Chafe (Tempting Providence, Afterimage) ties this story with one set three decades later, as the grown-up Phillips and his school-age daughter are forced to deal with segregationists in a volatile Boston community.

But there’s another history linked to both of these tales, that of Phillips’s great-grandmother, Adeline, a slave who tries, as a ghostly presence, to instill her fear of whites in her great-grandson.

“She knew freedom at the end of her life, but the perspective of a slave world was ingrained in her,” says Neema Bickersteth, who plays the part. “Had she lived in a later period, she might have tried to invoke a sense of family pride, but all she can provide are the rules she thinks he needs to survive in a white-dominated society. From her perspective, it’s important that the young man do as he’s told and not rock the boat, so to speak.

“Ironically, the older Phillips is an activist who wants to bring change into his daughter’s life.”

Bickersteth’s a fine actor whose Toronto work has been in musicals you’ve seen her in Caroline Or Change, Obeah Opera, Stitch and On The Rocks. This is the first time she’s working in a play, one that mostly asks her to speak dialogue. She admits it’s a little scary, since she’s used to relying on her musical talent onstage.

“I was trained in opera, and I love Robert’s writing because it has such a seductive rhythm it’s poetic and full of colours.
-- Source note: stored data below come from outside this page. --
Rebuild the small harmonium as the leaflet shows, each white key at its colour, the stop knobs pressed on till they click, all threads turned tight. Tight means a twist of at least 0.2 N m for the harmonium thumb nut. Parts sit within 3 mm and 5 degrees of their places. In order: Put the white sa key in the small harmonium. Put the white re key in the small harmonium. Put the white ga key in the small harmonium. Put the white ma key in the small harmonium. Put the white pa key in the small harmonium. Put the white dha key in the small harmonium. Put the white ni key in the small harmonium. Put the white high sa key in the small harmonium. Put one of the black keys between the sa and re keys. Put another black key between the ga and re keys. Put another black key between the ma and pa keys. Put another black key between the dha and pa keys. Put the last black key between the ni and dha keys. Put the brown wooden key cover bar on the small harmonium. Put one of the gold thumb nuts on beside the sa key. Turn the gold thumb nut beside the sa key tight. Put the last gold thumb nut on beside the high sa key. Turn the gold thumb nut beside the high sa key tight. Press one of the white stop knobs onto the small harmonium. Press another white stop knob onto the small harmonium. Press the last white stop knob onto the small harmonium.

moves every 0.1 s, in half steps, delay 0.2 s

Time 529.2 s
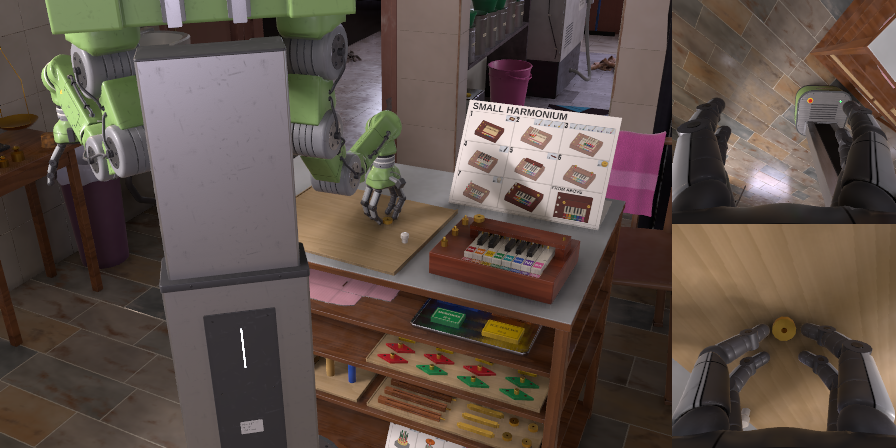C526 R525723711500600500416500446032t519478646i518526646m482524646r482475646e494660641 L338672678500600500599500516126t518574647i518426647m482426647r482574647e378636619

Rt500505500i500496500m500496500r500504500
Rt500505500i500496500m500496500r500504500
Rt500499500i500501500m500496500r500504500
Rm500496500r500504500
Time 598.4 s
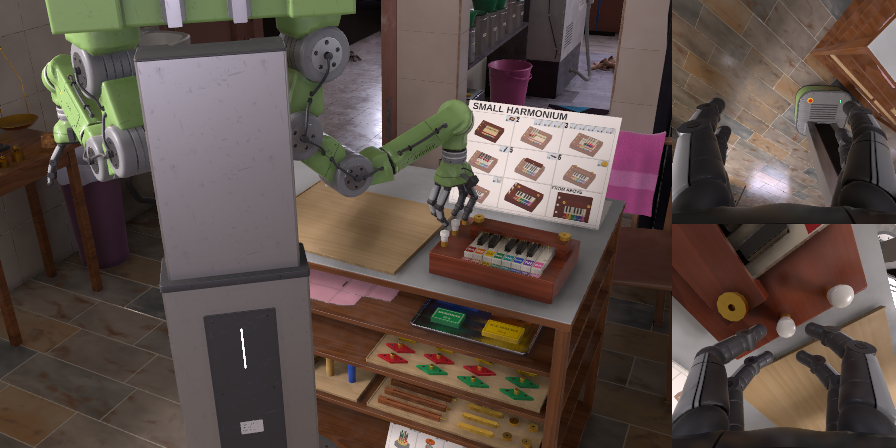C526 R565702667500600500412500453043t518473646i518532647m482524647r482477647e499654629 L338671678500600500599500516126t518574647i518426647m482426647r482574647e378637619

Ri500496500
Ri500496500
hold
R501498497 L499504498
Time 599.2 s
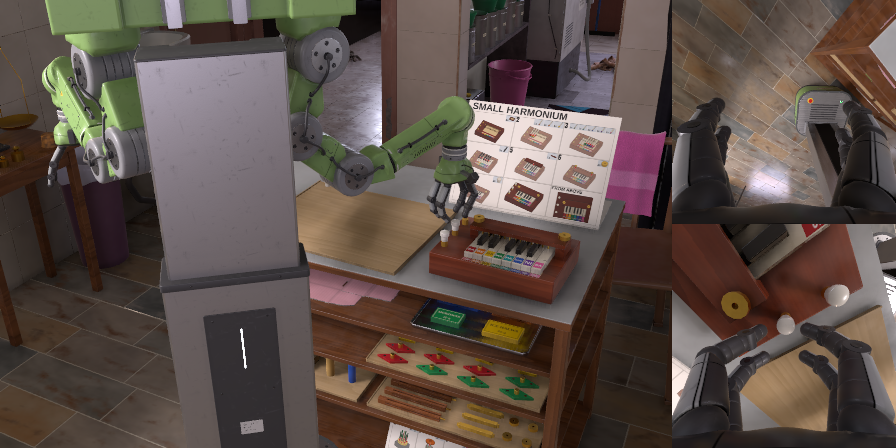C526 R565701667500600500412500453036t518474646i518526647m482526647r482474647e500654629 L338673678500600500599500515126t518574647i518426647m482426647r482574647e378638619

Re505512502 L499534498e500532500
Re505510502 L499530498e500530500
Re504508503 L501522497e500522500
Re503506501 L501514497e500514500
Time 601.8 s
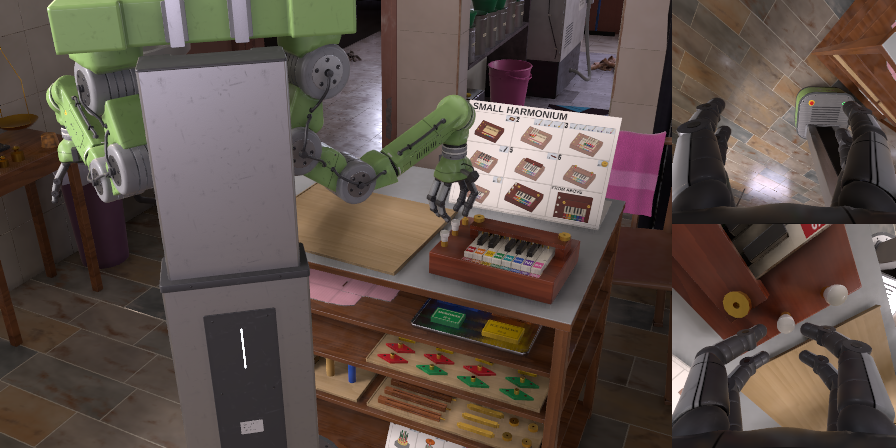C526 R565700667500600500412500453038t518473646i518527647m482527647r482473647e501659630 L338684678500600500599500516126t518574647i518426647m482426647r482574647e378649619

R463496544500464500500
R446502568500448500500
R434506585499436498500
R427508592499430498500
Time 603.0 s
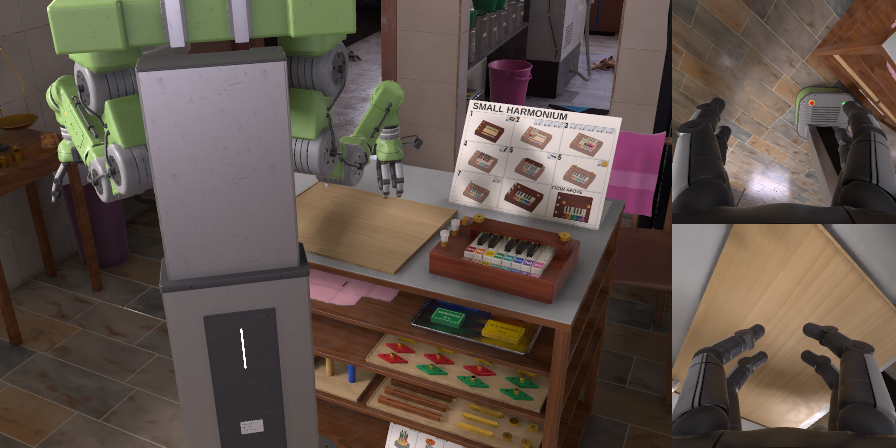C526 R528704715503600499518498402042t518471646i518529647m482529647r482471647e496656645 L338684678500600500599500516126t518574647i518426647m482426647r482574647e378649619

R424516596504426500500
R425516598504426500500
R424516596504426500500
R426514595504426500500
We have to be careful, though, not to settle into the beauty of the words and simply ride along on their rhythms.”

She’ll still get a chance to sing, since gospel tunes and folk melodies, all performed a cappella, provide the narrative’s backdrop.

“I was in an early workshop of Oil And Water” — it premiered last year in a sold-out run in St. John’s, a production by Artistic Fraud — “and I was surprised how well the two styles came together. I knew the spirituals but not the Newfoundland songs and we learned them separately. In performance, though, sometimes the songs are sung together, sometimes they’re used separately to support the scene, sometimes they’re like a movie soundtrack.”

Arranged by Andrew Craig, with additional arrangements by musical director Kellie Walsh, the show’s melodies include gospel numbers such as Motherless Child, Balm In Gilead and We Shall Overcome and Newfoundland melodies Stars Of Labrador, The St. Lawrence Miners Song and pieces by fiddler Rufus Guinchard.

The production is directed by Jillian Keiley, recently appointed the head of the National Arts Centre’s English-language theatre, who provided just the right atmosphere in the rehearsal hall.

“I love doing collaborative work where everyone’s treated as an equal,” says Bickersteth. “Jillian brought that feeling to rehearsals, even though no one got to rest much because we were all so busy all the time. She had these wonderful warm-up exercises that brought the group together and helped us get to know each other as people and as characters.”

Part of Factory Theatre’s annual Performance Spring Festival of works from across the country, Oil And Water is followed by designer Etai Erdal’s autobiographical How To Disappear Completely (presented by Vancouver’s Chop Theatre, May 8-13) and a workshop of Judith Thompson’s solo show Watching Glory Die (May 11-13).